In the early experiments it looked like the virus called VP882 was doing something that should be impossible for a thing that is not a bacterium, and not technically even alive: intercepting molecular messages exchanged by its host bacteria, and reading them to determine the best time to annihilate the whole bacterial colony. “As scientists, this is just unimaginable to us,” says Bonnie Bassler, a molecular biologist at Princeton University. “We were delighted and skeptical at the same time. It was almost too good to be true.”
Not only did it turn out to be true for VP882; Bassler learned there is a family of bacteria-infecting viruses (a subgroup of a kind called bacteriophages, or just “phages”) that eavesdrop on their hosts’ routine molecular communications with other bacteria. That means VP882’s kill trigger could be easily manipulated to target any bacteria, Bassler says—opening the possibility that the virus could be engineered into an ideal killing machine for dangerous pathogens.

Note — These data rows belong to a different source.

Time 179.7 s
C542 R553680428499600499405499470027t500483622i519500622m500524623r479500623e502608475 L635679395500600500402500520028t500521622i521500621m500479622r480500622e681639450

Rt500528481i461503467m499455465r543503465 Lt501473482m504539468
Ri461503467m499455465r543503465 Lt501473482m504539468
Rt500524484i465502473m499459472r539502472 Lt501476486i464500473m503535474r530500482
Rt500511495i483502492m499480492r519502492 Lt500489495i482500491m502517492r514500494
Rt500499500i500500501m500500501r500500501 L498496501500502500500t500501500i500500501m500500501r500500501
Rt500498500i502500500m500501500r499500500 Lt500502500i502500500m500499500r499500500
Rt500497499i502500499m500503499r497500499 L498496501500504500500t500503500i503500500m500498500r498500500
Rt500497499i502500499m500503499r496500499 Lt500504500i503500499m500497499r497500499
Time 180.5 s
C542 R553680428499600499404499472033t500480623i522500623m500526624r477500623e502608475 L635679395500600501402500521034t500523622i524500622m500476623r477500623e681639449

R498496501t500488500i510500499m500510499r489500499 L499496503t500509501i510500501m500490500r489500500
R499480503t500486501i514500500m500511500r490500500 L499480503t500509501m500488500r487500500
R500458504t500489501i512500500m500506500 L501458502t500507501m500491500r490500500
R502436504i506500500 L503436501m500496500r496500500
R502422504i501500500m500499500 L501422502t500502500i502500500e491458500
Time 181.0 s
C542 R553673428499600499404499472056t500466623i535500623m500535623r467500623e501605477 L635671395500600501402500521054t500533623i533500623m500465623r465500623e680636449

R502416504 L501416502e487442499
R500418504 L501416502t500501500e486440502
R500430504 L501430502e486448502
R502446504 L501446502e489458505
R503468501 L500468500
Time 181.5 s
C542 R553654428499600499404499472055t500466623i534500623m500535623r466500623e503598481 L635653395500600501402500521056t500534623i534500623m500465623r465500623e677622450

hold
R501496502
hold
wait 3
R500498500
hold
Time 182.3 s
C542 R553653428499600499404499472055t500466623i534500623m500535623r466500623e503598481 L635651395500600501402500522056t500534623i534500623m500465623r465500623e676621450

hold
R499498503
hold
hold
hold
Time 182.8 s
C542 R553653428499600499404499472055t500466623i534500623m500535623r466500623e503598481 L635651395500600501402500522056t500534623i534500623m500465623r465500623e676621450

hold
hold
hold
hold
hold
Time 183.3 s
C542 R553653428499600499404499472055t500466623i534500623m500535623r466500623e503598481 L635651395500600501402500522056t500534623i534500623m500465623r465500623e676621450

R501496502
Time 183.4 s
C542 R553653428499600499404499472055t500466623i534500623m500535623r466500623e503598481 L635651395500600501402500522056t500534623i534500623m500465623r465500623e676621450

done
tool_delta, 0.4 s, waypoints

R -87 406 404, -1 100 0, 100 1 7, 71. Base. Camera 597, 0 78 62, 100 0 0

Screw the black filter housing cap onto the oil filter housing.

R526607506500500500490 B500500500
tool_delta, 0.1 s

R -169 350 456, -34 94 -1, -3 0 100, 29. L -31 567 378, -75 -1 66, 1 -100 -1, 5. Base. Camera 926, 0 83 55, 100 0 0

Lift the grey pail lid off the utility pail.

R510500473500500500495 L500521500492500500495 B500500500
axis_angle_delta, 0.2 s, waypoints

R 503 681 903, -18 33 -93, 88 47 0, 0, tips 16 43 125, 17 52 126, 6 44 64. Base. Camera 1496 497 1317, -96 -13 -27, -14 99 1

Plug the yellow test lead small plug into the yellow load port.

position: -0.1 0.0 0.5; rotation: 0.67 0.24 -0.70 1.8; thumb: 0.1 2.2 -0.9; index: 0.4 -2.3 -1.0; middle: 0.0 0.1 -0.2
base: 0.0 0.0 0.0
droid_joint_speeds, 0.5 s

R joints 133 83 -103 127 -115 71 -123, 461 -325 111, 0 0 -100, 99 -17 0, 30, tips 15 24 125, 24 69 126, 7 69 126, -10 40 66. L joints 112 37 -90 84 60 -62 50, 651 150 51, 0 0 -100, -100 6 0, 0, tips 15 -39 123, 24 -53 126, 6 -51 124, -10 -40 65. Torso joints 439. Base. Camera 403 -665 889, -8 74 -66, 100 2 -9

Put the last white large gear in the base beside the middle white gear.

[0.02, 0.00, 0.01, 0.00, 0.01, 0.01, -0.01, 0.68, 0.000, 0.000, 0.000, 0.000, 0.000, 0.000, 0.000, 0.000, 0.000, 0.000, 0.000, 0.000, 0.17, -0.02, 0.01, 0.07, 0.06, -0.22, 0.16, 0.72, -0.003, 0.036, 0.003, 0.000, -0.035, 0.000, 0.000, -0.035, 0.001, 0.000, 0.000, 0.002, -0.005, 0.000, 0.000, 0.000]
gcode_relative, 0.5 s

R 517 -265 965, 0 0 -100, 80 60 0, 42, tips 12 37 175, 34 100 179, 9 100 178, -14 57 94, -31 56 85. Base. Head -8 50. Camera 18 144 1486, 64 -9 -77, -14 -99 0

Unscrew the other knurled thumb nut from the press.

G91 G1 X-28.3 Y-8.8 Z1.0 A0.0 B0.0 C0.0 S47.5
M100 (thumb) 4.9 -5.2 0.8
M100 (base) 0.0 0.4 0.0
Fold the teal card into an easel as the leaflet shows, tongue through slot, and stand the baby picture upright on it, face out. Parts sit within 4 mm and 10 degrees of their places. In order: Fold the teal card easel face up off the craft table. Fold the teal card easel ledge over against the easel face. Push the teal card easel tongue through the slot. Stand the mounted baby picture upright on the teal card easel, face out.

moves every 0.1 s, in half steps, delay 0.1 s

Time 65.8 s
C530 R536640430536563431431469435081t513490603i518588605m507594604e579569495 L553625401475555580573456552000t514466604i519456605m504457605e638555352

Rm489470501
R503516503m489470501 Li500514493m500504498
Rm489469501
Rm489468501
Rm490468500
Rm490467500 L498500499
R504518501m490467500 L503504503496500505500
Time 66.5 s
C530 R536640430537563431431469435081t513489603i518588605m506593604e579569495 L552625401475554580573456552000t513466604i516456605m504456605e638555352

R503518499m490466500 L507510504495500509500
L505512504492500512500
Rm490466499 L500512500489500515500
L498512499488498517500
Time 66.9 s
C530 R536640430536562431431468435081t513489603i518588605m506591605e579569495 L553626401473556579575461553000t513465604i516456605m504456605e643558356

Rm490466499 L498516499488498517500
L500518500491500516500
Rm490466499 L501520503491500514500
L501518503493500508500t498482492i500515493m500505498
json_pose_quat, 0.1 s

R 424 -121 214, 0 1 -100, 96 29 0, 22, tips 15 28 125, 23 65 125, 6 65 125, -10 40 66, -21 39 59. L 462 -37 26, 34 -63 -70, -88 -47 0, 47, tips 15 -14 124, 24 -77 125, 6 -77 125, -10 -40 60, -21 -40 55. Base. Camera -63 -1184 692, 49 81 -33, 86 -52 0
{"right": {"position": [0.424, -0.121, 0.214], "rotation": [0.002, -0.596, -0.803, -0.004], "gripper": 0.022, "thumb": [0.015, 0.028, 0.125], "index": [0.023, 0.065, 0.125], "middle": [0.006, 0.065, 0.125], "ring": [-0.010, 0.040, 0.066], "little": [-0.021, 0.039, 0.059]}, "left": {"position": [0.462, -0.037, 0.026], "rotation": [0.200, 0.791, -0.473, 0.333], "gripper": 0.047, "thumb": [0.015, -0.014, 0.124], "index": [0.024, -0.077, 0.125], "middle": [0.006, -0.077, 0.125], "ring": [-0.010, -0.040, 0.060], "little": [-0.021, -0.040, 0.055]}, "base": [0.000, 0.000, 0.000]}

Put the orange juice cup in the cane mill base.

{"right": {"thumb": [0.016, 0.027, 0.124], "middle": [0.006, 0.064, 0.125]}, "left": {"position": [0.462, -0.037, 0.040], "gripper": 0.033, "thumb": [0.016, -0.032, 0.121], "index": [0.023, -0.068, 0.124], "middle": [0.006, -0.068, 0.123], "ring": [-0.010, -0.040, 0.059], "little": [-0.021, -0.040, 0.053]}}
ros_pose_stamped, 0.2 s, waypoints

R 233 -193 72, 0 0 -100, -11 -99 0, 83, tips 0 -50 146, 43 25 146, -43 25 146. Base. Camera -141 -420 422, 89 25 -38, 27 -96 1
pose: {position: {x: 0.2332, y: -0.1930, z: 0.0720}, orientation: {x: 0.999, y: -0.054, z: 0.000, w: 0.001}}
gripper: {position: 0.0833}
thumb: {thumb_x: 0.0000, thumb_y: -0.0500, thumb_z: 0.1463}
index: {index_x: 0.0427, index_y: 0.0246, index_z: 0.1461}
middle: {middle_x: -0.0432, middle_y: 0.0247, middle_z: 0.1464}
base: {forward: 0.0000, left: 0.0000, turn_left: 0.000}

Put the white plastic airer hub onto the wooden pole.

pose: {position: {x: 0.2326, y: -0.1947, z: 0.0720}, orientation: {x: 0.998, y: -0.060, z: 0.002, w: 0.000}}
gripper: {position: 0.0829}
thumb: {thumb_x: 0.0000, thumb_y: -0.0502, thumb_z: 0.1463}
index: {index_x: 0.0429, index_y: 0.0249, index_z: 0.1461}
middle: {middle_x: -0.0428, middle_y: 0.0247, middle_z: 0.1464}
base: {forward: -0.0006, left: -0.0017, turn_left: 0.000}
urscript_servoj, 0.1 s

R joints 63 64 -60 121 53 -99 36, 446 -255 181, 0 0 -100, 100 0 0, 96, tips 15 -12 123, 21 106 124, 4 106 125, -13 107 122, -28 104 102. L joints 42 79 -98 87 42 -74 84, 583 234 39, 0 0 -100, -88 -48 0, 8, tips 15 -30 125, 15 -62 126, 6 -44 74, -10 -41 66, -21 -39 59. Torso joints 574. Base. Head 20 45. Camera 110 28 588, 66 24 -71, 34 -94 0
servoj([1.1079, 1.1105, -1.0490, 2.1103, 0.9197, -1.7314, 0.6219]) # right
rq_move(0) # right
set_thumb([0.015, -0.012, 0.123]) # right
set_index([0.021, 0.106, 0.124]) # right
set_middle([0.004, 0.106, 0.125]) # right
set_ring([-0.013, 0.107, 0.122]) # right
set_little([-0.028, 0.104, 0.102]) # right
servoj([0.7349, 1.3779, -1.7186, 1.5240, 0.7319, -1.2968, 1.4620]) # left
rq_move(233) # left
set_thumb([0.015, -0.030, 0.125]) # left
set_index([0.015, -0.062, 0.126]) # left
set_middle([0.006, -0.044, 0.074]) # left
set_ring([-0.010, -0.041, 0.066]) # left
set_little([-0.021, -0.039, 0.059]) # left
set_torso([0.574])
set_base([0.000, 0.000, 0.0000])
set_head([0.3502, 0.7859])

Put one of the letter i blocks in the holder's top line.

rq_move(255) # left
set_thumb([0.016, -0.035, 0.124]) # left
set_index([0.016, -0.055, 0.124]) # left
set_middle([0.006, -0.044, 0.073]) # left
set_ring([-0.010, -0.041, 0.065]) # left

In 2009 scientists in Taiwan first found VP882 in a bacterium related to cholera. The bacterium “probably made someone sick,” Bassler says, and in investigating the illness, “researchers came across the virus. They sequenced it and dropped it in a [DNA] repository.” When Bassler’s graduate student Justin Silpe came across the virus in that database, he had been looking for a gene that encodes a receptor for a particular molecule called DPO. Cholera and related bacteria utilize this molecule for something called “quorum sensing”—a kind of chemical “speech” that bacteria use to figure out how many of their own kind are nearby.
When a host detects a high concentration of quorum-sensing molecules in its environment, it is as if the bacteria are hearing a high volume of chatter in a room. “This tells them they have enough neighbors around to do collective behavior”—such as causing disease—Bassler says. She and Silpe had hoped to find the DPO receptor in other kinds of bacteria than cholera. Instead, it showed up in VP882. “Quorum sensing is supposed to be about bacteria. But here it was on a viral genome,” she notes. “We were like, ‘What is that virus doing?’”
When they conducted experiments with VP882, Silpe noticed that when it was in a cholera colony without DPO, the phage and the bacteria coexisted peacefully. But “we clearly noticed that where we added DPO, the cells died,” he says. “That was a clear indication the phage was killing them.” To confirm the quorum-sensing signal was indeed the kill trigger, Silpe mutated the DPO receptor on VP882—and showed the mutated phages did not kill.
This told the duo the virus tunes into the quorum-sensing information and uses it to figure out how many potential victims are around. If the virus senses enough DPO, it means a buffet is nearby; that signals VP882 to start destroying its host bacterium and sending copies of itself careening into the colony. Otherwise VP882 lies quietly and waits for the bacteria to reproduce. “It’s a wonderful and insidious strategy,” Bassler says. “It allows the phage to optimally find its next victim.” The team published their results in Cell Thursday.